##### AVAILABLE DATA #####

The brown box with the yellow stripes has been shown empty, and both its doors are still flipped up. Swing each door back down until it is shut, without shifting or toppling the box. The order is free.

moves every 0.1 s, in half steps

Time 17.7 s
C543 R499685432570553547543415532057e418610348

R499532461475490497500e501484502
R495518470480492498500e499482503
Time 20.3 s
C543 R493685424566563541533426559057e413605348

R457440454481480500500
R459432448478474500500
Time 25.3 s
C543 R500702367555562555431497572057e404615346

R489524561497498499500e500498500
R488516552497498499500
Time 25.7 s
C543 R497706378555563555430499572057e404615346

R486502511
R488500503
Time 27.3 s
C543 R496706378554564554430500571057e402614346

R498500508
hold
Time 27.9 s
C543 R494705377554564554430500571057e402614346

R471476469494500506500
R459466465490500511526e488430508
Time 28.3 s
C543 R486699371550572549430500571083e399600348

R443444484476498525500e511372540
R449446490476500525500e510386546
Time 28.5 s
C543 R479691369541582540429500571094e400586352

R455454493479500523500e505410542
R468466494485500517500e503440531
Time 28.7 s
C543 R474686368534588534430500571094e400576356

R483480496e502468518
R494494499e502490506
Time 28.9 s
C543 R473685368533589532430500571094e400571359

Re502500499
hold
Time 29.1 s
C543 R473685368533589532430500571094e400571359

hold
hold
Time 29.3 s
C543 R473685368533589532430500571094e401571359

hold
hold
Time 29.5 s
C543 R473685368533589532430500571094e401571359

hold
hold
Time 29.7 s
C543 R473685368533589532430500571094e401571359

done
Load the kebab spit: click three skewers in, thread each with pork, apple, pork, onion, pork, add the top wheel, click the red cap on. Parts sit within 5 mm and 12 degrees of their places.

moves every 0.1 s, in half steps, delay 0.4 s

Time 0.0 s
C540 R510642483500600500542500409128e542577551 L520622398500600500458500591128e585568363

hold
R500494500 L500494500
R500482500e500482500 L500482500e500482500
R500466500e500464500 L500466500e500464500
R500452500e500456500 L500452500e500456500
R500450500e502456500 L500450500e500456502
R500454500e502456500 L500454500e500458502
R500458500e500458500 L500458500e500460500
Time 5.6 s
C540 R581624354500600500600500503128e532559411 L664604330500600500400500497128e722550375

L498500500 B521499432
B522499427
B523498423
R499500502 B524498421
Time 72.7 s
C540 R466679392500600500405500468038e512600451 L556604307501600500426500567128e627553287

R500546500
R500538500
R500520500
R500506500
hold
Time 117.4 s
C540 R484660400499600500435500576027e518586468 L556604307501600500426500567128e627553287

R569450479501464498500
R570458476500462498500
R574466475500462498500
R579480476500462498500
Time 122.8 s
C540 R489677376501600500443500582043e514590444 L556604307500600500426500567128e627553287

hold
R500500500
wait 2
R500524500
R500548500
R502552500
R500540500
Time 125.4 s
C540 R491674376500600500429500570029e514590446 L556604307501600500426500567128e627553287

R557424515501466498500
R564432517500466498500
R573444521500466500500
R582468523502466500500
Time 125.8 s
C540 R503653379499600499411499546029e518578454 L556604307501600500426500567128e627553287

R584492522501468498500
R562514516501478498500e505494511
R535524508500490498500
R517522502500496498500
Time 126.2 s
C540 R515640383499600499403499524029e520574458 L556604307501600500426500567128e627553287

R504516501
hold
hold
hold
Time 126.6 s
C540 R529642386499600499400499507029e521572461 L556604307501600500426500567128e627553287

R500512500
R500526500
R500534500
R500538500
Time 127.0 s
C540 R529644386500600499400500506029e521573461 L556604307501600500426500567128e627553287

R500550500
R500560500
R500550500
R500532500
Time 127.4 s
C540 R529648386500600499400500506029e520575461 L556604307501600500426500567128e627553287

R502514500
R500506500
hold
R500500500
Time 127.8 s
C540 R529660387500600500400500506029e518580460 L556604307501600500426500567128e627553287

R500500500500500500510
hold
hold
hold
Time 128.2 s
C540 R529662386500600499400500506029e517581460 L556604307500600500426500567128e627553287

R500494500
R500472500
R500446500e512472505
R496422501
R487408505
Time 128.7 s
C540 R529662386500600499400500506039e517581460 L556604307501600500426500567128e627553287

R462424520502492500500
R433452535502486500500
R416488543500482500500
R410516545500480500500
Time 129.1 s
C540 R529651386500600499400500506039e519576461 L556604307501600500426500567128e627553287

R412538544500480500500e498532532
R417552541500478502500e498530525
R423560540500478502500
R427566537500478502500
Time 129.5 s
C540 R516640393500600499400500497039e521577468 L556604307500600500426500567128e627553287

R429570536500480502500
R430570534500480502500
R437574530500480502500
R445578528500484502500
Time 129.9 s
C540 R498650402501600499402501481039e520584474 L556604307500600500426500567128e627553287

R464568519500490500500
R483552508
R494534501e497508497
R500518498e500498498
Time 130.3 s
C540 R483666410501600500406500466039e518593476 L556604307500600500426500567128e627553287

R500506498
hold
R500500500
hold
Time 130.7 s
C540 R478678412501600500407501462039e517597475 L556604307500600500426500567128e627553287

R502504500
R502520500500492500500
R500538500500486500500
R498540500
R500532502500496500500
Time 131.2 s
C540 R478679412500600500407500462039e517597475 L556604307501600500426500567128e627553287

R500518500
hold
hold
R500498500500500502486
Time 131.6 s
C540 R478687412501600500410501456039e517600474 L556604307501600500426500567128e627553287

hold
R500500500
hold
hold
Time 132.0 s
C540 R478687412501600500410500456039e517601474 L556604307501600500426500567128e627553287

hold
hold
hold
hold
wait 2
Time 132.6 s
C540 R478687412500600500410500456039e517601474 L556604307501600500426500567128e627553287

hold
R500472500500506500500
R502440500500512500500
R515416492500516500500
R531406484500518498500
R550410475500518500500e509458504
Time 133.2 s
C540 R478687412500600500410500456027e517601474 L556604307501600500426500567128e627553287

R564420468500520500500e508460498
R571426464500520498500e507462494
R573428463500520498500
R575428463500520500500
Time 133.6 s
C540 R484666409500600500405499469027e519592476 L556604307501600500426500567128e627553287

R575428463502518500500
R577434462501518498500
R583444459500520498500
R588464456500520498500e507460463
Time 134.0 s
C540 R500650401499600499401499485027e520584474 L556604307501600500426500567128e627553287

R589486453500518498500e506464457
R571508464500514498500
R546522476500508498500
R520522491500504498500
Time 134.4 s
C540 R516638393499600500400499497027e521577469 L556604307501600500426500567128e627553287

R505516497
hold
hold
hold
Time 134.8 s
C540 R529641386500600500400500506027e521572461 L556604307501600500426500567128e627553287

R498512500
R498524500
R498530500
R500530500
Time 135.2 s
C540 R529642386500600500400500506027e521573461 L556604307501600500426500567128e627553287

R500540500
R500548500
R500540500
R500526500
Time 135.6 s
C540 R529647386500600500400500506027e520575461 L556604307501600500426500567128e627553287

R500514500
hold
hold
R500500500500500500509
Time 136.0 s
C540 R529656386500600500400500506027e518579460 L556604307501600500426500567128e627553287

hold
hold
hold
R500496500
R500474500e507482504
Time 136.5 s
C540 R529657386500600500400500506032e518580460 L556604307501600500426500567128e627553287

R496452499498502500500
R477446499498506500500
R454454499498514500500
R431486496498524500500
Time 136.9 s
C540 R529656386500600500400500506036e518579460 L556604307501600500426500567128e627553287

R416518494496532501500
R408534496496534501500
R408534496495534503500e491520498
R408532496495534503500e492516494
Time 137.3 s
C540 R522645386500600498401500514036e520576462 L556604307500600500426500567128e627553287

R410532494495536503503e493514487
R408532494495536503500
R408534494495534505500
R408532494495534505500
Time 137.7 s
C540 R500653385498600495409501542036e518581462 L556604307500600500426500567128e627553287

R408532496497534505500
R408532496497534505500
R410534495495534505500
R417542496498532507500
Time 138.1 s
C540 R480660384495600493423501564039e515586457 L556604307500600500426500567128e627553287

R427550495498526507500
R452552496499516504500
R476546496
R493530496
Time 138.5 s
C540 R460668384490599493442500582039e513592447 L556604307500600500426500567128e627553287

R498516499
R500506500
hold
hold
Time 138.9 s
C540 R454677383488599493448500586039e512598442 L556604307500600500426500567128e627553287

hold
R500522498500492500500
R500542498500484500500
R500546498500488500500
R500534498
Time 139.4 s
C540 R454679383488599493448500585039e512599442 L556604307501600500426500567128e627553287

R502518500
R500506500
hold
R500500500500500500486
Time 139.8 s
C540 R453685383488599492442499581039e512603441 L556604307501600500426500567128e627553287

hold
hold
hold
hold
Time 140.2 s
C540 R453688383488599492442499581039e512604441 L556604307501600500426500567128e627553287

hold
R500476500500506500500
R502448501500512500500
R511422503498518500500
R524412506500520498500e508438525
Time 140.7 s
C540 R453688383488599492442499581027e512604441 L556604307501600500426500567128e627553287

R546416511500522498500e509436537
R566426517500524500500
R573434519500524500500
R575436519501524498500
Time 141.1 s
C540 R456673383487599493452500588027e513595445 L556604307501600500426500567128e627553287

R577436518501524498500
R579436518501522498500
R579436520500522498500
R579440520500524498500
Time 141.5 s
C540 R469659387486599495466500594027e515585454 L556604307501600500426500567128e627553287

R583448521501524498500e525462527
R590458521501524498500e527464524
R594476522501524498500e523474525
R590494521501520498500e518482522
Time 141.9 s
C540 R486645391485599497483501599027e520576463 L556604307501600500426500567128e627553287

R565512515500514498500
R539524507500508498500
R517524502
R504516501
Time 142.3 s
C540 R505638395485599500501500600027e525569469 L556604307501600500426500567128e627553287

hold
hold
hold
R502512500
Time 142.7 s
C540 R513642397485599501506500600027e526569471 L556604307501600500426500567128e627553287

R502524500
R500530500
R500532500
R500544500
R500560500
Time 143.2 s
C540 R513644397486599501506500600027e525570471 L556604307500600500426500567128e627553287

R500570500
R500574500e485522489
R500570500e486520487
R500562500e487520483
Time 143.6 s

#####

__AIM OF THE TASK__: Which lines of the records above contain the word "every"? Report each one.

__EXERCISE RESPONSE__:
moves every 0.1 s, in half steps
moves every 0.1 s, in half steps, delay 0.4 s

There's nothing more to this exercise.